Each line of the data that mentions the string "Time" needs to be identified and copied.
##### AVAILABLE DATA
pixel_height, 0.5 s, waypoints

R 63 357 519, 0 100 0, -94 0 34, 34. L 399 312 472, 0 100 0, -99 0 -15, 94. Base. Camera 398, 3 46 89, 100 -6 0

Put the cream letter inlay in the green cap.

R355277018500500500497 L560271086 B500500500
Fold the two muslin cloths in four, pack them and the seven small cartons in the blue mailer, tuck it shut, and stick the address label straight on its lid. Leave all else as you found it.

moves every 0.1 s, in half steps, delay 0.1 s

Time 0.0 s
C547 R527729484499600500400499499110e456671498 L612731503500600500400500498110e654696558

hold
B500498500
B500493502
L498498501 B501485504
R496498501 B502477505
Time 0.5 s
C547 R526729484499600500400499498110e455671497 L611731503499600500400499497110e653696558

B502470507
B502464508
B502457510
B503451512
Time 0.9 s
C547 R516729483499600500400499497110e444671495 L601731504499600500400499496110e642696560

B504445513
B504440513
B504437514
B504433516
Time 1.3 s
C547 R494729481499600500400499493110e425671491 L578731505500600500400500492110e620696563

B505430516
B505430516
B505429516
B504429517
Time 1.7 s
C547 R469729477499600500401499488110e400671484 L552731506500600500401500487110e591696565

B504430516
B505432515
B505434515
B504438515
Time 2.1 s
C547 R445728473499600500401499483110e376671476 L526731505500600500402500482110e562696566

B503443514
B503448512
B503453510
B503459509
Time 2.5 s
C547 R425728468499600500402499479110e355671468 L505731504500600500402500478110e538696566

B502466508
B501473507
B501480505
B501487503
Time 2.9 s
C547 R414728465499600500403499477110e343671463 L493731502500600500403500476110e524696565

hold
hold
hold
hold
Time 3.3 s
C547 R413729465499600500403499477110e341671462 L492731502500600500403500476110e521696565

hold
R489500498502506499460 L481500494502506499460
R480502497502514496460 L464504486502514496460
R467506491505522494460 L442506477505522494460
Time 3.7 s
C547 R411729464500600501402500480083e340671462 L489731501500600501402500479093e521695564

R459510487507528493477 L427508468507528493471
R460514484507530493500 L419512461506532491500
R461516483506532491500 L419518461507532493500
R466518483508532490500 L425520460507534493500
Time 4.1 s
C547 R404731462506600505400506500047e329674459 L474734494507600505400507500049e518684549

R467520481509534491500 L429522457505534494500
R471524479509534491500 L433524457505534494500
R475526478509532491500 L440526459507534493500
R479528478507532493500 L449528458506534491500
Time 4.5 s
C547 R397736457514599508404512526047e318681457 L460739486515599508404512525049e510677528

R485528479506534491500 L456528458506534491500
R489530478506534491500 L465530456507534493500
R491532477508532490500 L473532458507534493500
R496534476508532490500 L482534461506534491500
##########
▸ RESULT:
Time 0.0 s
Time 0.5 s
Time 0.9 s
Time 1.3 s
Time 1.7 s
Time 2.1 s
Time 2.5 s
Time 2.9 s
Time 3.3 s
Time 3.7 s
Time 4.1 s
Time 4.5 s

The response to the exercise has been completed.